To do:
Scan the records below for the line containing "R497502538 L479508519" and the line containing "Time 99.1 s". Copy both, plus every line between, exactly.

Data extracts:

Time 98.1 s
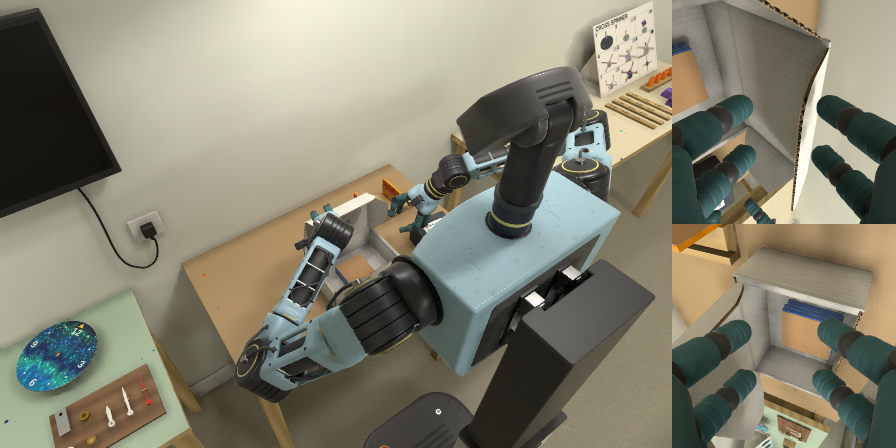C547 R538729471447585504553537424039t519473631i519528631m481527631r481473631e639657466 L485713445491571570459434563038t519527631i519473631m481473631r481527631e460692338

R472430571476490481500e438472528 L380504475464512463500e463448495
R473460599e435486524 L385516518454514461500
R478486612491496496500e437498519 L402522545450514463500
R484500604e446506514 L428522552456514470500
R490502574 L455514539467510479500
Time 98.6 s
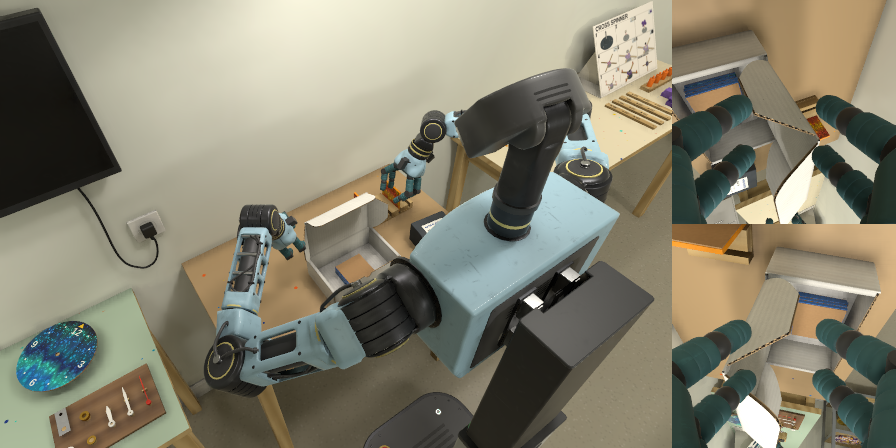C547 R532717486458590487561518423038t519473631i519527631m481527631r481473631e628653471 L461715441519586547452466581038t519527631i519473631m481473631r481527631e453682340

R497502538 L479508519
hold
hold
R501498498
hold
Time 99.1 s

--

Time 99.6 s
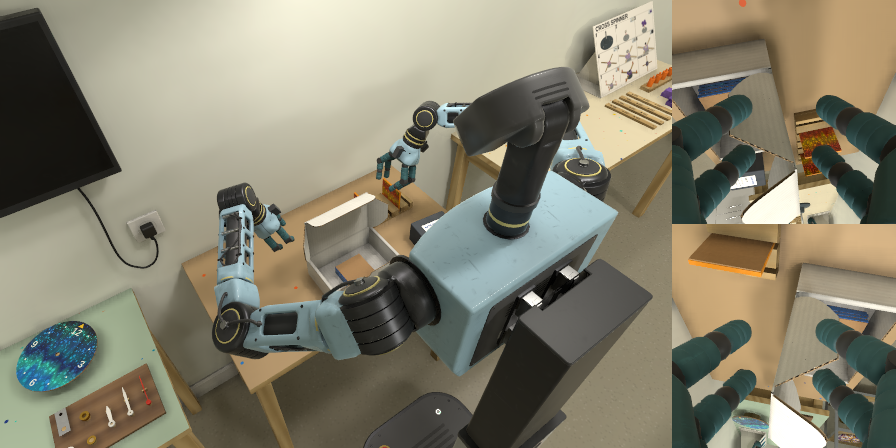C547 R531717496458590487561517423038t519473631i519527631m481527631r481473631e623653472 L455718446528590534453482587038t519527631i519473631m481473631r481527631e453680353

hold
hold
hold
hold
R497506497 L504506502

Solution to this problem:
R497502538 L479508519
hold
hold
R501498498
hold
Time 99.1 s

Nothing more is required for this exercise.